As its 15th anniversary approached, Gilead sharpened its focus on its expertise in infectious diseases. In November 2001, the company received FDA approval for a new HIV treatment drug it named Viread. Later in the month, the company sold its oncology business to OSI Pharmaceuticals, Inc. for approximately $170 million, shedding its involvement in developing drugs to treat cancer so more attention could be paid to infectious diseases. At roughly the same time, the company sold the use of its technology library to Cambridge, Massachusetts-based Archemix Corp., a two-year agreement that netted Gilead $17.5 million. In a November 30, 2001 interview with the San Francisco Business Times, John Martin, Gilead's president and chief executive officer at the time, remarked, "This deal is an important step for Gilead as we continue to focus on our core competence."

Gilead's achievements during its first 15 years of business were sufficient to ensure its place among the industry's leading concerns. Years of research and development work, fueled by the investment of millions of dollars, had produced several important drugs whose market appeal had delivered sizable financial rewards. The sale of the company's oncology business left it focused exclusively on the antiviral market, providing a clear indication of which direction Gilead was pointed toward for the future. In December 2002, the company announced an acquisition that promised to bolster its position in the antiviral market considerably. Gilead announced that it had made a $464 million offer for Triangle Pharmaceuticals, Inc. The union of the two companies was viewed as complementary, with Triangle's late-stage HIV candidate Coviracil and its collection of other HIV and chronic hepatitis B therapeutics meshing well with Gilead's antiviral product portfolio. In anticipation of consummating the acquisition, Gilead announced that it would begin developing a co-formulation of Coviracil and Viread, its HIV drug. If successful, the result would be the first combination product dosed as one pill taken daily.

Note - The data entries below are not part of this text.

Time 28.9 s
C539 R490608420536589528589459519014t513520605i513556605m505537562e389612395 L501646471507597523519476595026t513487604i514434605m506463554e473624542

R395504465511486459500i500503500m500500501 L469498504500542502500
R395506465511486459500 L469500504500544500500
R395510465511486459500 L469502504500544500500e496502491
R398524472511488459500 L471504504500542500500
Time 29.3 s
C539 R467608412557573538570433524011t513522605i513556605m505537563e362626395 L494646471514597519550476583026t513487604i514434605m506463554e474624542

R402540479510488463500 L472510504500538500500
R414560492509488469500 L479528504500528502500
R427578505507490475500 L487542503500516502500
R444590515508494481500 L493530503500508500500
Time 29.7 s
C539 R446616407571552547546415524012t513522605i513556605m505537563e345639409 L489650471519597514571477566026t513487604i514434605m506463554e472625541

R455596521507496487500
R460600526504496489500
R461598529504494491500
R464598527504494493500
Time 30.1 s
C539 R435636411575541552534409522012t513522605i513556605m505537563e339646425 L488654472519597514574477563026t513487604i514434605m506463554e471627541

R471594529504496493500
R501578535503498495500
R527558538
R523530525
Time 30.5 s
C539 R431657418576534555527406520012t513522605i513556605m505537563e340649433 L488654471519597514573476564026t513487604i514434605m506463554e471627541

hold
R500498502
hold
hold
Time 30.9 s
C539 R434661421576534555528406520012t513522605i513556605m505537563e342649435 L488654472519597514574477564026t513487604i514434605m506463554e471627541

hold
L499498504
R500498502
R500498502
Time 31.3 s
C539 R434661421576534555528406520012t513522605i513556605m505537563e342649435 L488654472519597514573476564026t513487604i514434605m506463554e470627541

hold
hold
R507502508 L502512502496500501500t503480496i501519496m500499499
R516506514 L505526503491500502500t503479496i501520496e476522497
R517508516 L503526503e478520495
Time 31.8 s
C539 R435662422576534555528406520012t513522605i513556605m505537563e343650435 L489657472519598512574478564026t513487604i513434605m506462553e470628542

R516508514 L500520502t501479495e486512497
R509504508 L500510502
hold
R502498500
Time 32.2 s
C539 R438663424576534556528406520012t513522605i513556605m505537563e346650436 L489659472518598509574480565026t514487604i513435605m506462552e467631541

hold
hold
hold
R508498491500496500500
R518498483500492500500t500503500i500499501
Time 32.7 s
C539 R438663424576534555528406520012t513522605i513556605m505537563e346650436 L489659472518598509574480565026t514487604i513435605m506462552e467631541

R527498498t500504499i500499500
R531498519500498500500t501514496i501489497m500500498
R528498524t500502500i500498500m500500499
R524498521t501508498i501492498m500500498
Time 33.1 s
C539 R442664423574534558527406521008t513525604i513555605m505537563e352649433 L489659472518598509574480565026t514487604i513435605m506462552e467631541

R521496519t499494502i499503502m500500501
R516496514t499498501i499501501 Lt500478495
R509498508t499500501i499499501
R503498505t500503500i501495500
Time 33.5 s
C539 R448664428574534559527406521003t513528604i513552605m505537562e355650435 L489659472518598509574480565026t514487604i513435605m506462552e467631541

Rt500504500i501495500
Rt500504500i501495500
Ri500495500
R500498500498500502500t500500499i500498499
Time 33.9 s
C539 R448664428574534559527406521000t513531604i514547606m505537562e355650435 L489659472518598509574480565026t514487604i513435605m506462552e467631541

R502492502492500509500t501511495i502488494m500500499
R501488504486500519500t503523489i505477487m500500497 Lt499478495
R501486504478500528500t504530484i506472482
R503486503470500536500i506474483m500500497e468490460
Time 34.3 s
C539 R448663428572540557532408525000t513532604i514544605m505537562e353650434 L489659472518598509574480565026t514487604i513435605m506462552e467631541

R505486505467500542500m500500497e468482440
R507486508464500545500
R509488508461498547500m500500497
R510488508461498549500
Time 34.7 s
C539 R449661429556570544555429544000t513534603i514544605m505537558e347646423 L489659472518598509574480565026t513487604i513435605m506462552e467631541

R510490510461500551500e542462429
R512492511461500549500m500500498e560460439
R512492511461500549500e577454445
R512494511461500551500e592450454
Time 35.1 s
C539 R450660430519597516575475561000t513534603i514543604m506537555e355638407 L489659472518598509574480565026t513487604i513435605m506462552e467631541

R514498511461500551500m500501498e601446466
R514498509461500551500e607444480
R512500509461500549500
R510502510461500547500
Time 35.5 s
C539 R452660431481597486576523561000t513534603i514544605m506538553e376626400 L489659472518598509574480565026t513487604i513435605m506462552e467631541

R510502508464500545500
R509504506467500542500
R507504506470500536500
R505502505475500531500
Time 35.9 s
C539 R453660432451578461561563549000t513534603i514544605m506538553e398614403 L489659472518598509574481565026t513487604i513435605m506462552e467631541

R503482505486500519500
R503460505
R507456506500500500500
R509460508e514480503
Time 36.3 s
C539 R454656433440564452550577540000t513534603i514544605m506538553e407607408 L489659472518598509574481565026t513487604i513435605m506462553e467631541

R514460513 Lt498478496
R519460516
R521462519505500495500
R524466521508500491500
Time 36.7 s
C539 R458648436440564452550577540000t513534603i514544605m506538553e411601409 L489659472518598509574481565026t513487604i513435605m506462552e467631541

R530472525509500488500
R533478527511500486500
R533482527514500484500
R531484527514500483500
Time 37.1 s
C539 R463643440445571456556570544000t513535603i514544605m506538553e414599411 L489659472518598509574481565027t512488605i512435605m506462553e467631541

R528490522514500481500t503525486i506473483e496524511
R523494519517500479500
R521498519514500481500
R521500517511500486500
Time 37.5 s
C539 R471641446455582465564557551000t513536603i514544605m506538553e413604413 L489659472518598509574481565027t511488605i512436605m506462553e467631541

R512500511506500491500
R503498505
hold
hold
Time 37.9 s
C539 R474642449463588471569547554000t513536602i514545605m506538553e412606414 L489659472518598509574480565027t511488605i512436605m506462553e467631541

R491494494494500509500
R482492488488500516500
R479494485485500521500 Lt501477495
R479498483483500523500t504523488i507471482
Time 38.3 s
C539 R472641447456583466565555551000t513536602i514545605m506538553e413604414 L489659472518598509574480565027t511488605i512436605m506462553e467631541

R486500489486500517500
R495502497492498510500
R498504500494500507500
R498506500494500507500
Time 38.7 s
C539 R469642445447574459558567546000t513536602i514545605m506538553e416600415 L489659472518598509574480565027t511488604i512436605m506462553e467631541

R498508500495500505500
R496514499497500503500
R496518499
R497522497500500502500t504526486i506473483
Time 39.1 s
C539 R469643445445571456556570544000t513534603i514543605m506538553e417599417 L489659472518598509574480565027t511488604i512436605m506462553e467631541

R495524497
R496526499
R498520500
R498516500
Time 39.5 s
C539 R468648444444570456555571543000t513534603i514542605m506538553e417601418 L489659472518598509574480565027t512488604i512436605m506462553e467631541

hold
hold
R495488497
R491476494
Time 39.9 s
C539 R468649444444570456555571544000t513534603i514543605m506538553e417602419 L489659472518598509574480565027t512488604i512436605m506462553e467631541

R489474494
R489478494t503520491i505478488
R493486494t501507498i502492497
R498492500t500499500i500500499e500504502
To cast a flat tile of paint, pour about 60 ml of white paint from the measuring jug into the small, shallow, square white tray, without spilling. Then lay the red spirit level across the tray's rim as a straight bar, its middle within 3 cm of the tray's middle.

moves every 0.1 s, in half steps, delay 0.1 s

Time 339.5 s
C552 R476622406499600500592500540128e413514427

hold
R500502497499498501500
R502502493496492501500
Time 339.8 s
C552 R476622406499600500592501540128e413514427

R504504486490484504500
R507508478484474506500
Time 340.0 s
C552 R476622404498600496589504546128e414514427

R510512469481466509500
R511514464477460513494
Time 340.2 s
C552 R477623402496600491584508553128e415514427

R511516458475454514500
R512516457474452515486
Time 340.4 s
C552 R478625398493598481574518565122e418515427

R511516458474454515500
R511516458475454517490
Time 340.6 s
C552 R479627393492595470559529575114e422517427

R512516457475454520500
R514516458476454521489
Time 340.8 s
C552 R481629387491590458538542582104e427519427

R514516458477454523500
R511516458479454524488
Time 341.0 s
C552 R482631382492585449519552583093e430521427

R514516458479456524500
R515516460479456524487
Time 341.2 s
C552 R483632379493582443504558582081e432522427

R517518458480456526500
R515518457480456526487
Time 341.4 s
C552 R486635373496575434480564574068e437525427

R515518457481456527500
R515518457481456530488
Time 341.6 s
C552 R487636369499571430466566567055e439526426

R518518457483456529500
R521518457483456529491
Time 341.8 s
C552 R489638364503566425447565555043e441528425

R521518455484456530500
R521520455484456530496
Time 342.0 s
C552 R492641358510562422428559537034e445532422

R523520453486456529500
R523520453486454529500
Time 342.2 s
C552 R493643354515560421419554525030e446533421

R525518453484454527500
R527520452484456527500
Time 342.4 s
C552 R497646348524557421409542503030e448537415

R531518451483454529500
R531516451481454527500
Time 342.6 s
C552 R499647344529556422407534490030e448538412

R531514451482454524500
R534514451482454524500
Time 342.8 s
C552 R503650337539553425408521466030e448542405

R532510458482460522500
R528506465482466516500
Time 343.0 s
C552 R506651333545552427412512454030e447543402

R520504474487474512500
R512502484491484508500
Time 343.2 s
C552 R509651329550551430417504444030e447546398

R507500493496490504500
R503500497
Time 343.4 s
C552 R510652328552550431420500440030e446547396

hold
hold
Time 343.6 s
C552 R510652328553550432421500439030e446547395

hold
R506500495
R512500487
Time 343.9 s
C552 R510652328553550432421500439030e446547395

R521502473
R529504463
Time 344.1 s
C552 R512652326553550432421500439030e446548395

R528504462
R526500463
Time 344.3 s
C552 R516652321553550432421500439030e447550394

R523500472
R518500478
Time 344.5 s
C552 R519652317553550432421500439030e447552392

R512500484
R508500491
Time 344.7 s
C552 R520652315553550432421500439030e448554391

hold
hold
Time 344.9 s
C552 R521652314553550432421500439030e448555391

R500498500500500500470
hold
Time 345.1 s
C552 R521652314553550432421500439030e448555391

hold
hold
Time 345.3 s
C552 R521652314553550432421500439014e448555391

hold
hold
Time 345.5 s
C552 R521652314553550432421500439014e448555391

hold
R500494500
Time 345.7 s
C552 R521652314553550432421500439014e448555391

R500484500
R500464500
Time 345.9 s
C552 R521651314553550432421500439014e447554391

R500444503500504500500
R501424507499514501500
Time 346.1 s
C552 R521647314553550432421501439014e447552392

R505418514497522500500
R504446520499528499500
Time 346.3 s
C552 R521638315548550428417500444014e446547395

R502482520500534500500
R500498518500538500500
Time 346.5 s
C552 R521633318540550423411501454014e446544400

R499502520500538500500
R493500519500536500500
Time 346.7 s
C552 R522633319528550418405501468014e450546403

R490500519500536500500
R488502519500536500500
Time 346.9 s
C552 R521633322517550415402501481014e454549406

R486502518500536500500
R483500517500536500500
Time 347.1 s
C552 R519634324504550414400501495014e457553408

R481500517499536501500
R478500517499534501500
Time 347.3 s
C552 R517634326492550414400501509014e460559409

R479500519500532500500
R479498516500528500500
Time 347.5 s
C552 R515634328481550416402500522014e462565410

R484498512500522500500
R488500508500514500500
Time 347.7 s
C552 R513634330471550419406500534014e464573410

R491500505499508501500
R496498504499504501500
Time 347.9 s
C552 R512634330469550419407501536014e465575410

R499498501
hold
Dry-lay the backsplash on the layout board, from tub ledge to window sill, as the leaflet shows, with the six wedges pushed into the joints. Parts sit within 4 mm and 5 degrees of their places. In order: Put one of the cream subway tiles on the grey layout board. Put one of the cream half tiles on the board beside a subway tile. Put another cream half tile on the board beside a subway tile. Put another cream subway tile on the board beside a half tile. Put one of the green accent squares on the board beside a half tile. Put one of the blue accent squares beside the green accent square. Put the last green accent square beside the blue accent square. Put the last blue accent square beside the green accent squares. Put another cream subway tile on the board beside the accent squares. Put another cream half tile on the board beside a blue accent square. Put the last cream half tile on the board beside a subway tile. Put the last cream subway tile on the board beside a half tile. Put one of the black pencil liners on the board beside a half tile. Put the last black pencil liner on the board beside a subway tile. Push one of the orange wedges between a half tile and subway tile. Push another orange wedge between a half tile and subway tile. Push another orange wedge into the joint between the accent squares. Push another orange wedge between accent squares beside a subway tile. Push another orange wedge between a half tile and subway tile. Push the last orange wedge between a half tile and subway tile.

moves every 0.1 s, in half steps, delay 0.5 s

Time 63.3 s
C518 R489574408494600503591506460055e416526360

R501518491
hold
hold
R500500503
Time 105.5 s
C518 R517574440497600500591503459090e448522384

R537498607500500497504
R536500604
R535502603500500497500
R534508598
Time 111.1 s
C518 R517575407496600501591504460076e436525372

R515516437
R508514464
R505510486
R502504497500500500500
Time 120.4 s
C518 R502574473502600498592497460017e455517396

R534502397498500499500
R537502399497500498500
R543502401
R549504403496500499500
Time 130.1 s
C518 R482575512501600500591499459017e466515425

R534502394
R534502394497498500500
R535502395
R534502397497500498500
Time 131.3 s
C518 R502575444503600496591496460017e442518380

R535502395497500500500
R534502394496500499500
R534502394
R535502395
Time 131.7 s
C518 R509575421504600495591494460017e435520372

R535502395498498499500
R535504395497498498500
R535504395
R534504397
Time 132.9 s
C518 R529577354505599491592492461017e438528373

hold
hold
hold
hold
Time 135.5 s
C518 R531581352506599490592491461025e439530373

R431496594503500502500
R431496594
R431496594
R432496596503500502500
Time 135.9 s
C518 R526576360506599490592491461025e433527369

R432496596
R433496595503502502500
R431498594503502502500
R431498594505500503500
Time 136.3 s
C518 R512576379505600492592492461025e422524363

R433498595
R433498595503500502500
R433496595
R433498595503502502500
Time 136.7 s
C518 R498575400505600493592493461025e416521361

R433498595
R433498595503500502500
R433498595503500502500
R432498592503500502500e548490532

Principal Subsidiaries: Triangle Pharmaceuticals, Inc.

Principal Competitors: Bristol-Meyers Squibb Company; Merck & Co., Inc.; Shire BioChem Inc.

Further Reading:

  • Austin, Marsha, "NeXstar Deal May Mark Change in Biotech Future," Business Journal--Serving Phoenix & The Valley of the Sun, February 18, 2000, p. 17B.
  • Doherty, Brendan, "New AIDS Drug May Be Solid Prescription for Gilead's Profitability," San Francisco Business Times, May 25, 2001, p. 53.
  • Dubroff, Henry, "NeXstar Points Toward Biotech's Future," Denver Business Journal, March 5, 1999, p. 1A.
  • "Gilead Sciences Inc.," Insiders' Chronicle, May 4, 1992, p. 2.
  • "Gilead's Viread Gains FDA Approval," San Francisco Business Times, November 2, 2001, p. 54.
  • Ginsberg, Steve, "Improving Its Vision," San Francisco Business Times, October 6, 1995, p. 3.
  • Gorman, Christine, "Flu Stopper: A New Compound Is Set for Human Testing This Year," Time, February 10, 1997, p. 62.
  • Graebner, Lynn, "Gilead in a Growth Mode," Business Journal, November 19, 1999, p. 20.
  • "OSI Pharmaceuticals Acquires Gilead Cancer Business," Long Island Business News, November 30, 2001, p. 13A.
  • Rauber, Chris, "Gilead's Offering Seeks $42 Million," San Francisco Business Times, December 20, 1991, p. 1.